這兩人也不知怎麼回事,自打從范府里出來,沒有一日不吵上幾句的。眼下前頭都馬上就到臨海縣了,再耽擱下去他們少爺可耗不起啊。
「你們怎麼回事?」
蘇桃自前頭馬車裡掀開車簾看了一眼,「不想去的別跟著了。」
「阿婉——」
陸雲景忙收起冷臉,鋒利的眼眸瞬間化成貓咪一般柔順。
「婉兒——」
周念忙扯起唇角,眼角眉梢的冷意隨著那一笑,盡都化作脈脈情誼。
「嗤~你倒是艷福不淺。」
范天宇自馬車裡瞧見這一幕,冷冷的哂笑出聲。
「你小字也叫婉?」
他上下打量蘇桃一眼,撇了下唇角做出一副不屑的表情。
「你也配。」
蘇桃:……就很心累。
馬車上掛了一個鳥籠,裡頭有兩隻羽毛黑亮,爪子金黃的漂亮小鳥,此時正上躥下跳「嘰嘰嘰嘰」叫的開心,珍珠打開一個匣子,從裡頭抓了一把吃食餵鳥。那鳥兒啄著吃食安靜下來,珍珠將范天宇的頭按到自己膝上,伸出兩指溫柔的輕按著他太陽穴。
「少爺,說話費神,你好好歇著吧,我看你這幾日又瘦了。」
她力道適中,這幾日按揉穴位的技巧在蘇桃的教授之下又上了一個台階,范天宇很是受用。
他閉著眼睛,輕輕嗯了一聲。外頭大雨傾盆,雨霧帶來的陣陣涼氣仿佛帶走了他身上的灼熱,他只感覺骨頭裡都鬆快了幾分。過得片刻,他的呼吸均勻又綿長,竟是在珍珠的膝頭睡著了。
這一覺昏昏沉沉,是這幾日睡的最舒坦的一覺。等范天宇饜足的打著哈欠起身時,已身在臨海府的一間客棧裡頭。
外面天色黑沉沉的,桌上點了盞油燈。
「白家的人來了嗎?」
范天宇披上衣袍起身,珍珠上前給他倒了盞茶,臉上難得的帶了幾分惱怒。
「說是好手都去海上了,一時半會回不來。這個白家!少爺還是在他們船里掉下去的,竟這般不顧情面。

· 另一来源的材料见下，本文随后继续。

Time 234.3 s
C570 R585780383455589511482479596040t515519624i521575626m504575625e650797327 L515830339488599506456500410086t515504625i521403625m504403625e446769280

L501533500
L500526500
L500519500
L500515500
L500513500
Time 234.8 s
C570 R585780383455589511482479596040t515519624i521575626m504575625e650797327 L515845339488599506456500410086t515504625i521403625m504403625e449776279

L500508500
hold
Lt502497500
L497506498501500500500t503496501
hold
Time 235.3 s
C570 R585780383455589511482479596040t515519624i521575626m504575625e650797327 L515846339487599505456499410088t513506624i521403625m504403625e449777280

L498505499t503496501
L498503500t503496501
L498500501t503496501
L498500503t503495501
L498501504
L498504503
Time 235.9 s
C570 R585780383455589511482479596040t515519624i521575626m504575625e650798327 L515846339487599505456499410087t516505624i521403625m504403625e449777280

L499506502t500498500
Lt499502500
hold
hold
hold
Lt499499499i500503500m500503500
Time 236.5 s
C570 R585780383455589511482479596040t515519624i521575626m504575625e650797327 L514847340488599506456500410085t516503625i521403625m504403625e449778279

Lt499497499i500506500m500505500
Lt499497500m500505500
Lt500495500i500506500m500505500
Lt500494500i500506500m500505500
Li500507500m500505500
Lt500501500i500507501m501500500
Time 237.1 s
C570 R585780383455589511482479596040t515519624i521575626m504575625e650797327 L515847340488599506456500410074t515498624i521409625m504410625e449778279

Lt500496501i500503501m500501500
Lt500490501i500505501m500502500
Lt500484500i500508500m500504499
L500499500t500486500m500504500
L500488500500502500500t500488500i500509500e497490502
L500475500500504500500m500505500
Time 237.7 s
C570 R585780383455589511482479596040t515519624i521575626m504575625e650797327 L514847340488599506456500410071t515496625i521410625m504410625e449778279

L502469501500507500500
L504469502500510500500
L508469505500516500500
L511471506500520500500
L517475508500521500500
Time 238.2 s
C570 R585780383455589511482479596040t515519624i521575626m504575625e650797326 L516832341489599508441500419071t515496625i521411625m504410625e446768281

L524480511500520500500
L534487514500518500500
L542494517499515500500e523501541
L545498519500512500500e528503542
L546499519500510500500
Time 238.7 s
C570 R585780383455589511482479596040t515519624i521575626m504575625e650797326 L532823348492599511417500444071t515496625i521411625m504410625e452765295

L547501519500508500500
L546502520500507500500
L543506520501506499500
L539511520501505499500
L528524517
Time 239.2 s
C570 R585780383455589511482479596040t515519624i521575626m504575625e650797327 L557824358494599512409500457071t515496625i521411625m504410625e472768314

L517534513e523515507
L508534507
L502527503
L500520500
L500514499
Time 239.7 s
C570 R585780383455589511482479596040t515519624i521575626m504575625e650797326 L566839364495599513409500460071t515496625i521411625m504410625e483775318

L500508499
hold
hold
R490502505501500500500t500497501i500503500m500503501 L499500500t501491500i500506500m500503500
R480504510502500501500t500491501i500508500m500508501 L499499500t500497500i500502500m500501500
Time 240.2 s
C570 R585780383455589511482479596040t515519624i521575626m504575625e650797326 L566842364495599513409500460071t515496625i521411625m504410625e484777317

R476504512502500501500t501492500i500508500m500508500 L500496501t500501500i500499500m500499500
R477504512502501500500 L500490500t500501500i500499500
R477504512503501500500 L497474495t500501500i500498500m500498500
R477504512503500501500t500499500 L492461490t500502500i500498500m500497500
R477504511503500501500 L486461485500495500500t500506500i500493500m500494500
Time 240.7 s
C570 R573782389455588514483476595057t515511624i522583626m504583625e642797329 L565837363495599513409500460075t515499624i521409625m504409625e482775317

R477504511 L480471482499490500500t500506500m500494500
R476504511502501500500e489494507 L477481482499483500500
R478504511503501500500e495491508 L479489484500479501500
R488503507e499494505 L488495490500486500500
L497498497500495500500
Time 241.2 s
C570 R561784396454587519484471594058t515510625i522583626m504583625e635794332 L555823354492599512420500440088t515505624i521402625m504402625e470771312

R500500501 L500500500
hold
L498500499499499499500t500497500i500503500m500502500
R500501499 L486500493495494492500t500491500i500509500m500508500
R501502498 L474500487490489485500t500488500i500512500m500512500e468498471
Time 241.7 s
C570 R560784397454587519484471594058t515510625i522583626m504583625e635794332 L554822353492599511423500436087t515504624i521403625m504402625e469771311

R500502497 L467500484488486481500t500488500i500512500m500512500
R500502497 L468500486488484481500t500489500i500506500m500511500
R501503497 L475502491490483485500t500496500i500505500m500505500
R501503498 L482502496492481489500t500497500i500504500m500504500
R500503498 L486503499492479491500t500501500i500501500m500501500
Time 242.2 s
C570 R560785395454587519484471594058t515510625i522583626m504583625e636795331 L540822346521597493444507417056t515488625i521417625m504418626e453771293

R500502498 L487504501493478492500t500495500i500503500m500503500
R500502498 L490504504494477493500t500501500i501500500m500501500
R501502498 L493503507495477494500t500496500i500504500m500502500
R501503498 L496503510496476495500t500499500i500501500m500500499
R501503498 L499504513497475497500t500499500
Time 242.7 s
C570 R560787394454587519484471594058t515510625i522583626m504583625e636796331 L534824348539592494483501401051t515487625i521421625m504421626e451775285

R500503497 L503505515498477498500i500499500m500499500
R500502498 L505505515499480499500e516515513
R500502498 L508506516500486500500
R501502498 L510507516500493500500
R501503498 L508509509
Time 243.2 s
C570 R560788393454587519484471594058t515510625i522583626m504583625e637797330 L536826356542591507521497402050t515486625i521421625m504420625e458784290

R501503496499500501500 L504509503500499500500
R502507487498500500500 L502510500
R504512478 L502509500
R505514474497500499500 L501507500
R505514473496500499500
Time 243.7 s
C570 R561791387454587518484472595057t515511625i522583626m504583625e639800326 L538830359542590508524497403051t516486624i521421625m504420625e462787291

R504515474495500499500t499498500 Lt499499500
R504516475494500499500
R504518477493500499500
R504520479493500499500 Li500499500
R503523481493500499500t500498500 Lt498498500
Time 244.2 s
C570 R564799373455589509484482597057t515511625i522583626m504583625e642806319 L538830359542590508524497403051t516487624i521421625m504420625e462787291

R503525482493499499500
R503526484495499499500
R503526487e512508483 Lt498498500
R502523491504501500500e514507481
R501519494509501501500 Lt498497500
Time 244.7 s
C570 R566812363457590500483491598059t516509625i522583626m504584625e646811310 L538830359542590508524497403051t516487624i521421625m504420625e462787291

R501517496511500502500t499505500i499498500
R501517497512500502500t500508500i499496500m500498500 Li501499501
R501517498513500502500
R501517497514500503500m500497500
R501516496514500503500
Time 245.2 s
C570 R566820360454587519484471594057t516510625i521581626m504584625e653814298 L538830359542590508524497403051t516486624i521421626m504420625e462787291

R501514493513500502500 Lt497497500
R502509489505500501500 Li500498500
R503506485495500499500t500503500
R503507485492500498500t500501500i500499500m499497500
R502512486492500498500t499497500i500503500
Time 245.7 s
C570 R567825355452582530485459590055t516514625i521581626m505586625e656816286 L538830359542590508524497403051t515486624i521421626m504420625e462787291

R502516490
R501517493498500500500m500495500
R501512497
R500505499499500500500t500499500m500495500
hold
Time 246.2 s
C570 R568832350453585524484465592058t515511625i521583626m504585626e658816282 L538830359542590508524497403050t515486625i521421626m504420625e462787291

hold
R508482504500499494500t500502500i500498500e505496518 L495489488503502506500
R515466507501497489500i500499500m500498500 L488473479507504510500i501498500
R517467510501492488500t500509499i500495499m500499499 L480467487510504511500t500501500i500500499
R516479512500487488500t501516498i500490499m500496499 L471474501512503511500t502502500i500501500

少爺——奴婢早就說白二郎不是什麼好東西。他如果真拿你當朋友,怎會連幾個善水的手下都找不出來?」
范天宇無謂的揮揮手,「他家是白大哥掌家,秋陽他做不得主也是正常的。」
「少爺!你還向著他說話!」
珍珠不悅的跺跺腳,臉上焦急之色明顯。
「咱們在臨海縣又不熟,得去哪裡找鳧水高手啊!蘇大夫可說了,時間緊迫,不容耽擱了!」
「一口一個蘇大夫的,她既然那麼能耐,這任務自然就交給她了。咱們范府的一千兩銀子,難道是那麼好掙的?」
范天宇板起臉,微微有些不悅,蘇桃也不知給珍珠灌了什麼迷魂湯。這小丫頭一路上開口閉口蘇大夫的,竟隱隱要把他這個正經主子都越過去了。